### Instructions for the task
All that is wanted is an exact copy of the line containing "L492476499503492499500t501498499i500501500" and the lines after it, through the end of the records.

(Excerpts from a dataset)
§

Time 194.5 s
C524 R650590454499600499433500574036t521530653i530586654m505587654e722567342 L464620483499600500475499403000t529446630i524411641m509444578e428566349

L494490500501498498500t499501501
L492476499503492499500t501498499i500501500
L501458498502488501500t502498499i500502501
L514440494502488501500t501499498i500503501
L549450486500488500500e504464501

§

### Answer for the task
L492476499503492499500t501498499i500501500
L501458498502488501500t502498499i500502501
L514440494502488501500t501499498i500503501
L549450486500488500500e504464501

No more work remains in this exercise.